El flaco siempre sabía decir que con cada mina linda que se baja del colectivo se va una historia de amor que pudo ser maravillosa. Yo pienso que era su forma de decir que la fantasía es maravillosa hasta el momento en que la tocamos, en el que la empezamos a convertir en realidad. Uno va moldeando cosas con la mente y después las empieza a deformar con las manos.
Todo esto que te digo tiene que ver con que, el otro día, caminando por Rivadavia, la volví a ver. No me lo vas a creer, pero no sé bien como se llama, aunque con el flaco creíamos que se llamaba  Natalia, porque alguna vez le vimos una carpeta con ese nombre escrito. Nati, incluso, le decíamos, aunque la mina ni nos registraba. Para el caso, es lo mismo. Pongamos que se llamaba Natalia.

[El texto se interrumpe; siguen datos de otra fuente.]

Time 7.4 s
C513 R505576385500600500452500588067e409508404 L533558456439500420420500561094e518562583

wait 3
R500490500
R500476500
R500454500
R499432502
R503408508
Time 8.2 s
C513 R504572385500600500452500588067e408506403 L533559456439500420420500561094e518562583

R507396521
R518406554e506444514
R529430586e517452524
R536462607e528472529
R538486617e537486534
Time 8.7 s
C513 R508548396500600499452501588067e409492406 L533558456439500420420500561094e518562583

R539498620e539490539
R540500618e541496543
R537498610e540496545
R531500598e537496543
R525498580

En esa época, con el flaco tomábamos el colectivo todos los días por el trabajo; dos mil veces me habré subido al 202, y un día, ni idea cuando, en la parada de Salta y Belgrano subió ella. No te voy a decir que el tiempo se detuvo ni alguna de esas pelotudeces porque no fue así. No es una mina que te vaya a volver loco, no es de esas minas que todo el mundo se da vuelta para verla. Pero era linda… como explicarte, una linda mina de barrio, una muy linda mina de barrio, de las que usan vaquero y zapatillas y dan la impresión de que se pusieron lo primero que encontraron.   
Con el flaco inmediatamente la miramos, con el hambre que teníamos en esa época. Además la mina ganaba por contexto, no había muchas minas lindas en el 202. Y que subieran todos los días menos. Siempre tenía alguna carpeta o algún libro, me imagino que vendría de la facultad cuando subía. Al tiempo ya suponíamos que se llamaba Natalia, por lo que te dije, y que estudiaba profesorado de inglés, pero de hablar con ella cero, nada.

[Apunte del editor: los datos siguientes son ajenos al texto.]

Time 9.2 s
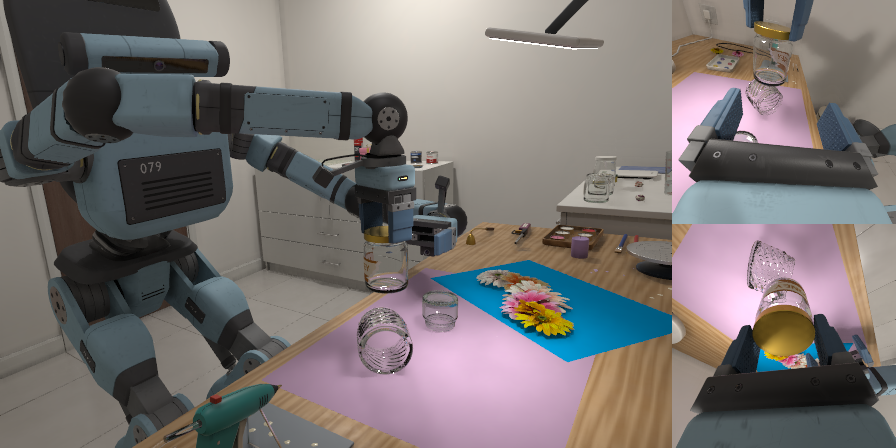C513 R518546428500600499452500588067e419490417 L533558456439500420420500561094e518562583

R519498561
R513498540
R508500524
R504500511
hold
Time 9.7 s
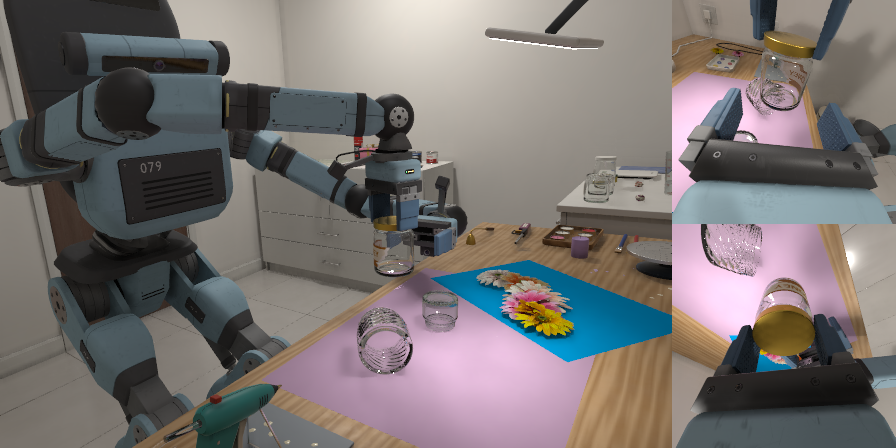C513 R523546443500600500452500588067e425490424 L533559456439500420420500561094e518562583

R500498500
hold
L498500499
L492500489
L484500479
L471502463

Fue todo muy gradual, la verdad, la primera vez que la vi me pareció linda, ya te dije, pero con el tiempo las cosas se me fueron de las manos. Esperaba que llegara el lunes con más ansiedad que el fin de semana, y si amenazaba con llover ya empezaba a sentirme mal porque cuando llovía generalmente ella no subía al colectivo. Después de un tiempo dejé de hablar del tema con el flaco, porque no quería que pensara que yo estaba obsesionado o algo así.

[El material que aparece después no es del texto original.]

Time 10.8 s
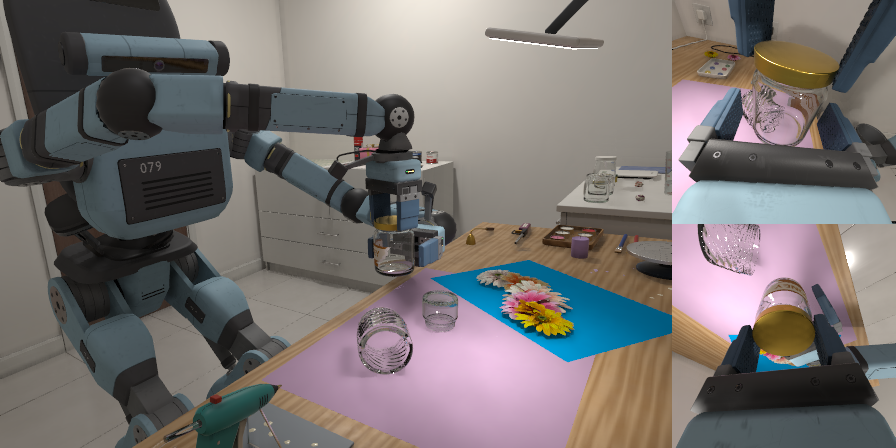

Hablarle se me cruzó por la cabeza mil veces, te juro. ¿Pero cómo arrancas una charla con una mina desconocida? Al final, uno termina preso de las convenciones sociales, entonces si la ves en un boliche o en un bar ahí si le podes llegar a hablar, porque está como socialmente aceptado que en esos lugares uno le puede hablar a desconocidos. Pero en el colectivo no, en el colectivo quedás como un loco, como un degenerado si te le acercás a una mina y le decís “hola, que tal, siempre te veo en este colectivo… ¿como te llamás?”. Para colmo nunca la vi en otro lugar, nunca se me dio la chance en algún boliche o algo así, y eso que por esa época con el flaco no le errábamos nunca los fines de semana.



Así habrá pasado un año, o algo así. Más, en realidad, año y medio, calculo. El flaco, cuando se compró el auto, unos días antes de que se lo entregaran, me dijo que como ella había millones. Que en la época en la que él estudiaba ciencias económicas la facultad estaba plagada de esa clase de minas. Era su forma de decirme que ya que él no iba a estar más en el colectivo, esperaba que la cortara con el tema de esta chica.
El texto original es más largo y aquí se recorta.